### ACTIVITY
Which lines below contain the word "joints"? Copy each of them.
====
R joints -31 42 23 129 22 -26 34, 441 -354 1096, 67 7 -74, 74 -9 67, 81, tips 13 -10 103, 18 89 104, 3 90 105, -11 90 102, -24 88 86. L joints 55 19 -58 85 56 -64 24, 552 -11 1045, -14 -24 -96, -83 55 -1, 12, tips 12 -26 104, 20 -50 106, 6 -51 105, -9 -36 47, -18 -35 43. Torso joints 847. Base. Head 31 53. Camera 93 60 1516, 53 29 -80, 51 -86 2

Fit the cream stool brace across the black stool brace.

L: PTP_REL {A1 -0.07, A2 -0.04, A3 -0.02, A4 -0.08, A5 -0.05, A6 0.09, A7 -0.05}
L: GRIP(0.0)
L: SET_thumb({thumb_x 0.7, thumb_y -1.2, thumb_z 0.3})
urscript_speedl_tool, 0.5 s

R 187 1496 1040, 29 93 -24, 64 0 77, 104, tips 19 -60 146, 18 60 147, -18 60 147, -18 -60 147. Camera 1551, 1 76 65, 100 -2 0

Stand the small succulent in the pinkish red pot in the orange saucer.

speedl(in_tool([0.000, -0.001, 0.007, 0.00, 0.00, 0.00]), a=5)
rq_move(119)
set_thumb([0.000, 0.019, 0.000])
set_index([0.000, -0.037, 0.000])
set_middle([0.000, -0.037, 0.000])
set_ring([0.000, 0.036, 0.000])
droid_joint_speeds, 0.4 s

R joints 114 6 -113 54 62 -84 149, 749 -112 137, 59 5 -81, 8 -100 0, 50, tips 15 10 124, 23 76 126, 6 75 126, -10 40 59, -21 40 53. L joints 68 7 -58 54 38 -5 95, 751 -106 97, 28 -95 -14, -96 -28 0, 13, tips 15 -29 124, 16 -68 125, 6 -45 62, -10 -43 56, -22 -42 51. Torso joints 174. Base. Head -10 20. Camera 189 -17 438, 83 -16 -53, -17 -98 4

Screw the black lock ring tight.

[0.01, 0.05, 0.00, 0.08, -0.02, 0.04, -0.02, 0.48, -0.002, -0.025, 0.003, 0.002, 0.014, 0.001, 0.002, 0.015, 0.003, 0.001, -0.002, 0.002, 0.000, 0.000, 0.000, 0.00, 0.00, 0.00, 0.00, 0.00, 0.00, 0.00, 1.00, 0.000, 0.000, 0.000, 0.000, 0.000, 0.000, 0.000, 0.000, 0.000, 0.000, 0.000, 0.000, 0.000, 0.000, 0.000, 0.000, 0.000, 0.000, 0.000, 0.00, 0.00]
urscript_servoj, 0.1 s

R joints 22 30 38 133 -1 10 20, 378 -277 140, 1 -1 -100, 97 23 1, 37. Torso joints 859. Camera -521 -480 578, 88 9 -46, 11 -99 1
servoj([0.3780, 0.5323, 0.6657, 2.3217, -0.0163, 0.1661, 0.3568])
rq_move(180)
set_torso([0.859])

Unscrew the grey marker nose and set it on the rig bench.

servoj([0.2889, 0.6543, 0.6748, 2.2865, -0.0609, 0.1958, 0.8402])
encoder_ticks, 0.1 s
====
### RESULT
R joints -31 42 23 129 22 -26 34, 441 -354 1096, 67 7 -74, 74 -9 67, 81, tips 13 -10 103, 18 89 104, 3 90 105, -11 90 102, -24 88 86. L joints 55 19 -58 85 56 -64 24, 552 -11 1045, -14 -24 -96, -83 55 -1, 12, tips 12 -26 104, 20 -50 106, 6 -51 105, -9 -36 47, -18 -35 43. Torso joints 847. Base. Head 31 53. Camera 93 60 1516, 53 29 -80, 51 -86 2
R joints 114 6 -113 54 62 -84 149, 749 -112 137, 59 5 -81, 8 -100 0, 50, tips 15 10 124, 23 76 126, 6 75 126, -10 40 59, -21 40 53. L joints 68 7 -58 54 38 -5 95, 751 -106 97, 28 -95 -14, -96 -28 0, 13, tips 15 -29 124, 16 -68 125, 6 -45 62, -10 -43 56, -22 -42 51. Torso joints 174. Base. Head -10 20. Camera 189 -17 438, 83 -16 -53, -17 -98 4
R joints 22 30 38 133 -1 10 20, 378 -277 140, 1 -1 -100, 97 23 1, 37. Torso joints 859. Camera -521 -480 578, 88 9 -46, 11 -99 1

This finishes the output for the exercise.